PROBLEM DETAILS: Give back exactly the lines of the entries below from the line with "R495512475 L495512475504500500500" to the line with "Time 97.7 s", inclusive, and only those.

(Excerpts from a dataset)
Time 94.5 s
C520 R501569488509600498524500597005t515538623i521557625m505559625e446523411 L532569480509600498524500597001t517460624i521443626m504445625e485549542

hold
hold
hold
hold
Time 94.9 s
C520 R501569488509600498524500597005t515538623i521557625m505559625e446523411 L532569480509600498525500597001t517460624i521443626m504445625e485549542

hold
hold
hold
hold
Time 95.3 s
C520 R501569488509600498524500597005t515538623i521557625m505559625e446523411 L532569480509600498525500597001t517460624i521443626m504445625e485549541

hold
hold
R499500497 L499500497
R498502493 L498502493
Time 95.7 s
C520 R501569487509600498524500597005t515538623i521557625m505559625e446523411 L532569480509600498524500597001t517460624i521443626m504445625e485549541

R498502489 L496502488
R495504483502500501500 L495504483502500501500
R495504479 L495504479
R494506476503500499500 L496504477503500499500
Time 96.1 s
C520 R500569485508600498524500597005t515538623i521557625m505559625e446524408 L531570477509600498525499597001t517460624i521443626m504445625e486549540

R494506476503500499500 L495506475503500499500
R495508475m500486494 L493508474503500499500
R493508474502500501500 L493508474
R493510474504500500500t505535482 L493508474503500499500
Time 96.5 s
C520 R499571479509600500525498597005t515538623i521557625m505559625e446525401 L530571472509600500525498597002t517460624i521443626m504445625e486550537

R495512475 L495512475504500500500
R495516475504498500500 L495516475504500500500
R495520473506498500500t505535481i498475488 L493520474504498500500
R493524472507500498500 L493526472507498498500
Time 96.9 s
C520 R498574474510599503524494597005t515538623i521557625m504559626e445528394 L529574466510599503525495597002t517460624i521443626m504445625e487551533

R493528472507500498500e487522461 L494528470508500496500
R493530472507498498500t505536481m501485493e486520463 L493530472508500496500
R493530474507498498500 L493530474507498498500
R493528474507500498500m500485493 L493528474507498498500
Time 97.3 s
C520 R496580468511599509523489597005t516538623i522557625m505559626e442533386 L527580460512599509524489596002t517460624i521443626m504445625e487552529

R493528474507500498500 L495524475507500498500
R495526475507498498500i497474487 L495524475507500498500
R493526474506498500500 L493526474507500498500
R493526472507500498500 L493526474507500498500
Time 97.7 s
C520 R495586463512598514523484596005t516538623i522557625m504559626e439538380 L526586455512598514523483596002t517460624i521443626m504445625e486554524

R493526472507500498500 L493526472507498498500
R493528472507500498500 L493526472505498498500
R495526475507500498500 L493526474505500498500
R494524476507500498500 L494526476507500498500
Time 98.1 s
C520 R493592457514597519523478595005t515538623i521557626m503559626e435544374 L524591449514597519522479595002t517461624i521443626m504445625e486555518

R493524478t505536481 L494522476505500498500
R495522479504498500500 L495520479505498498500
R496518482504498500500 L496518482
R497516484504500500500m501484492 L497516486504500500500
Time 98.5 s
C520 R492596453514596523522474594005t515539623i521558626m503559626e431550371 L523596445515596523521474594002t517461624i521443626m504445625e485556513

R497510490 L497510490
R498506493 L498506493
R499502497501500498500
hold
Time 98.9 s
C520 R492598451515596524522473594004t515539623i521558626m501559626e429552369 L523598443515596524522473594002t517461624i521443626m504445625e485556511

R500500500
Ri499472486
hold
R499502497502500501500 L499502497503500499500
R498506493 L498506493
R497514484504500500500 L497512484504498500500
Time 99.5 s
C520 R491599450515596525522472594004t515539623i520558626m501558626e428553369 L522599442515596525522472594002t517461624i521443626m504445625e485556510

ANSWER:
R495512475 L495512475504500500500
R495516475504498500500 L495516475504500500500
R495520473506498500500t505535481i498475488 L493520474504498500500
R493524472507500498500 L493526472507498498500
Time 96.9 s
C520 R498574474510599503524494597005t515538623i521557625m504559626e445528394 L529574466510599503525495597002t517460624i521443626m504445625e487551533

R493528472507500498500e487522461 L494528470508500496500
R493530472507498498500t505536481m501485493e486520463 L493530472508500496500
R493530474507498498500 L493530474507498498500
R493528474507500498500m500485493 L493528474507498498500
Time 97.3 s
C520 R496580468511599509523489597005t516538623i522557625m505559626e442533386 L527580460512599509524489596002t517460624i521443626m504445625e487552529

R493528474507500498500 L495524475507500498500
R495526475507498498500i497474487 L495524475507500498500
R493526474506498500500 L493526474507500498500
R493526472507500498500 L493526474507500498500
Time 97.7 s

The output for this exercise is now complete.